Sunday, October 2, 2016

Preliminary Action

Robotics Club Flyers Made and Photographed by Michael Leonffu

Recruitment

James M is in charge of recruitment; but that doesn't mean I can't help him out. So I made some paper posters to put in classrooms and around campus, not quite sure if they worked. Either ways there is club rush this Wednesday and I'm hoping to distribute these around during that time. I just got on terminal, an application on mac, and made these flyers to show to James and he picked the one he liked the most.

And it's not like I'm just doing whatever and remembering and moving on. I didn't just make a flyer and give it to James and hang them up. I'm learning form this. I record all my actions and put in into a project file; the purpose of this is so that we can avoid mistakes and review and learn what happened years after. 

Story

Friday meeting, Teaching Rookies how to Build a Robot
photo by Michael Leonffu
I've encountered several problems, nothing went according to plan.

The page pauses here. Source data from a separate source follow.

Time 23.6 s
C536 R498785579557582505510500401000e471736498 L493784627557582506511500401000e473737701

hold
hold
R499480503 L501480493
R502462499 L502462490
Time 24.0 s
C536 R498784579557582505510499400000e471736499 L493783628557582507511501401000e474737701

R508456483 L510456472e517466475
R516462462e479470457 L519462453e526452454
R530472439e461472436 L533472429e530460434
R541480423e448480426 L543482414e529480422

The idea was: talk to James; make a flyer and give it to James for approval; post flyer. What really happened: talk to James and learn he doesn't know what or how to do flyer; ask people that do know what to put on flyer; try to meet up with James to design flyer; learn some news about robotics and ask again about what to put on flyer; actually make flyer concept (picture above); present it to James and get his approval; make more copies; distribute flyers; learn that those flyers are wrong; remake flyers; reprint; and repost again.

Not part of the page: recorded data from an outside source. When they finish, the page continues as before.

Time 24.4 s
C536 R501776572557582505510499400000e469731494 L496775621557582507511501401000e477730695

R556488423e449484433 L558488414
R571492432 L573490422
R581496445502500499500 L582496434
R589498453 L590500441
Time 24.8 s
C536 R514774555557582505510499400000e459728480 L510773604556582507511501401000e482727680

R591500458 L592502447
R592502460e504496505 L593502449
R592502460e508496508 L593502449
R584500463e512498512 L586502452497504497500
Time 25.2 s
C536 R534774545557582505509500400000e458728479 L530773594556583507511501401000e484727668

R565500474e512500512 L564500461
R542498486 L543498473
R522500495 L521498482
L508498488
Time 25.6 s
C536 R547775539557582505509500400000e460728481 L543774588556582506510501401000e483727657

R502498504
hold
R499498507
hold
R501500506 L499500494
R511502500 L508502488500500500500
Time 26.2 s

The point is if there was communication or documentation I could have just red a document with all the resources I needed rather than go and find people; this recruitment should have taken only 3-4 days but it took 1-2 weeks. Imagine all the people that could have seen the poster sooner and have joined robotics. Problems like these is what I intend to solve and fix with the board.

Communication

Danylo D waiting outside until 3:00PM
photo by Michael Leonffu
Ironically it seems all our problems are just communication. For instance Thursday all robotics members get an email that the meeting on Friday has been moved to 3:00PM to 4:30PM then an email is sent from there saying that the meeting is 2:30PM to 4:00PM; and once we're in the meeting we pack at 4:00PM and are told it ends at 4:30PM. 

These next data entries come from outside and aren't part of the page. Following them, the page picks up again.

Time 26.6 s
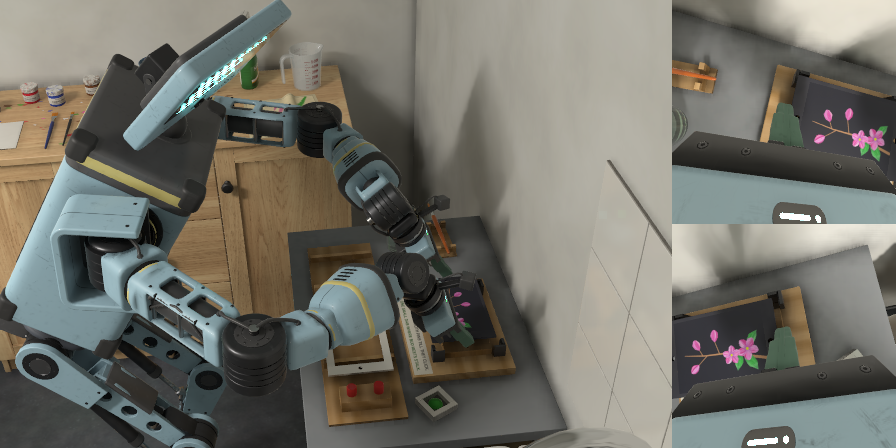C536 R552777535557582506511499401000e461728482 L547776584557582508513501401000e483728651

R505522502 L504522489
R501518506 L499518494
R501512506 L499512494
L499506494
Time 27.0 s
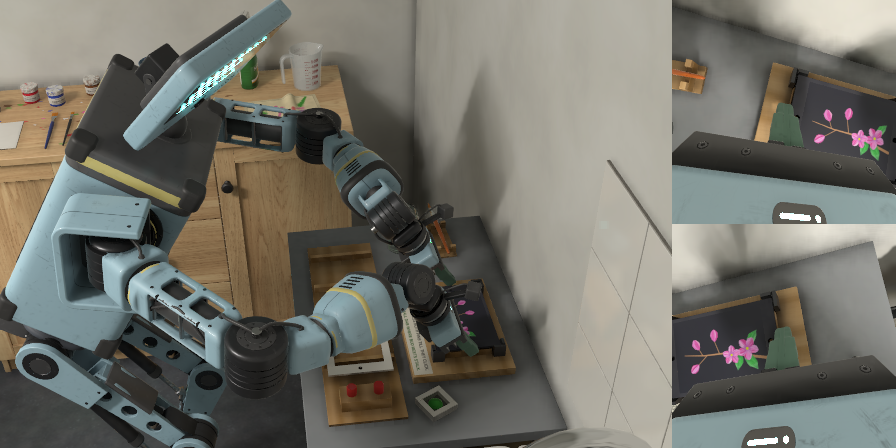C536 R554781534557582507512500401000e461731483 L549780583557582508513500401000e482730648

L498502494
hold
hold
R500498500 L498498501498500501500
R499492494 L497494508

We took out our laptops and worked on robotics stuff while waited. 

Solution?

The board. Imagine if we all were working together and not separately. Or if we all used a standard method of organization for coherence and transparency. So Danylo, the other advocator for the board, and I set up a meeting for Monday. No one but Ryan N, that is also a supporter of the board, showed up; for any board meeting there needs to be enough people to make decisions officially so we just stayed there and talked about robotics. Though since no one else showed up we wasted our time.

The Meeting Agenda; Format from Mr.Fieberg
by Michael Leonffu
When I think back I notice three big problems: we didn't tell everyone about the meeting soon enough ; the meeting purpose was unclear; and the board idea has a bad rap to it even if it already exists. Some good things about the meeting: it was at a public library not at a house; we had a set time and day; an agenda was sent out; and some people showed up; ALSO THERE WAS A WHITE BOARD! I plan to make send out the meeting agenda and meeting announcement a lot sooner for next time like a day or two in advance. There is a lot to talk about and this meeting is very important I felt very sad that the other members of the board, meaning people who are extremely passionate and want to make robotics better, could not attend.

I still believe I can make the board happen.